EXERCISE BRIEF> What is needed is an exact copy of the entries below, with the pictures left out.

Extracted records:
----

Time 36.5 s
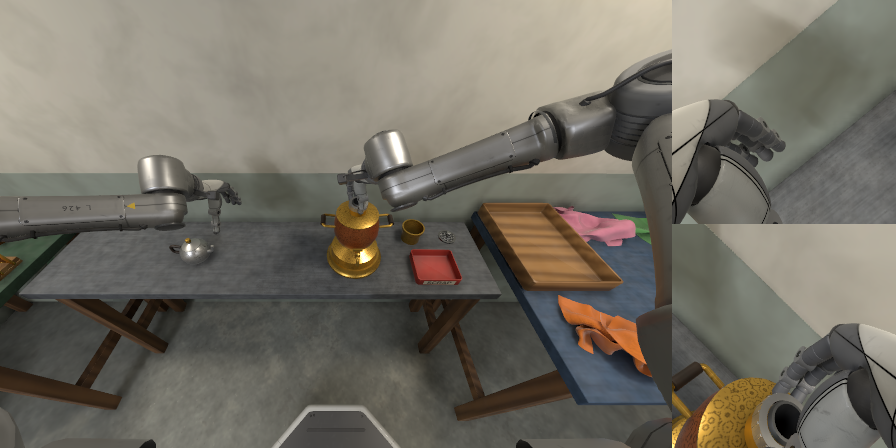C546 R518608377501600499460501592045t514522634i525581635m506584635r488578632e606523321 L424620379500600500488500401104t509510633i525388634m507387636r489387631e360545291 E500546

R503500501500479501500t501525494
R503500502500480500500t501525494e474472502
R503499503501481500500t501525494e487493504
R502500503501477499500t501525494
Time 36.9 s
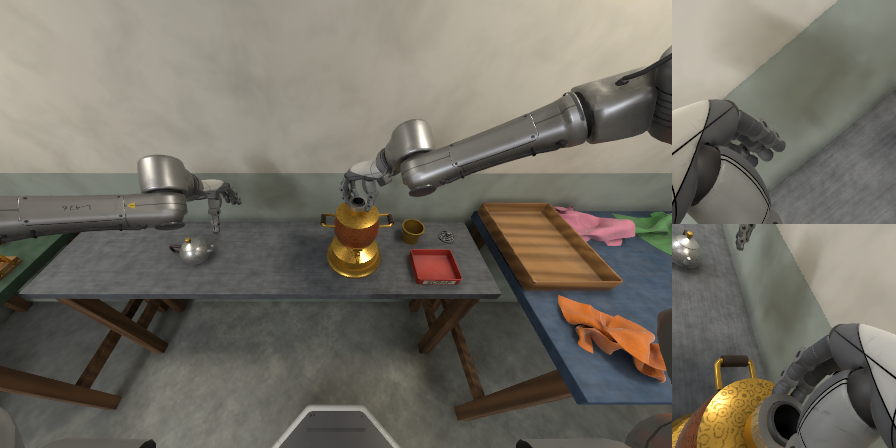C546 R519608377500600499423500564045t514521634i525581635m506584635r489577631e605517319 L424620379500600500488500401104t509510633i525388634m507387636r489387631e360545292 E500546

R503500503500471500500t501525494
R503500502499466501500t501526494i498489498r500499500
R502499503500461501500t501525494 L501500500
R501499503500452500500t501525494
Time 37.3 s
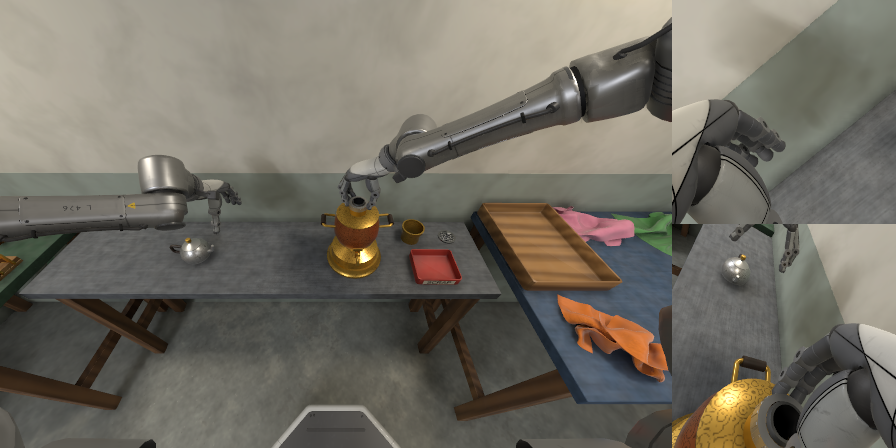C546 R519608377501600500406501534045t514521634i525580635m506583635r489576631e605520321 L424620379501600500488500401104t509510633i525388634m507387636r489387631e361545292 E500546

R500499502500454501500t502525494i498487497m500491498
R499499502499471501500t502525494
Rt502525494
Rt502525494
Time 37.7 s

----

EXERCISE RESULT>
Time 36.5 s
C546 R518608377501600499460501592045t514522634i525581635m506584635r488578632e606523321 L424620379500600500488500401104t509510633i525388634m507387636r489387631e360545291 E500546

R503500501500479501500t501525494
R503500502500480500500t501525494e474472502
R503499503501481500500t501525494e487493504
R502500503501477499500t501525494
Time 36.9 s
C546 R519608377500600499423500564045t514521634i525581635m506584635r489577631e605517319 L424620379500600500488500401104t509510633i525388634m507387636r489387631e360545292 E500546

R503500503500471500500t501525494
R503500502499466501500t501526494i498489498r500499500
R502499503500461501500t501525494 L501500500
R501499503500452500500t501525494
Time 37.3 s
C546 R519608377501600500406501534045t514521634i525580635m506583635r489576631e605520321 L424620379501600500488500401104t509510633i525388634m507387636r489387631e361545292 E500546

R500499502500454501500t502525494i498487497m500491498
R499499502499471501500t502525494
Rt502525494
Rt502525494
Time 37.7 s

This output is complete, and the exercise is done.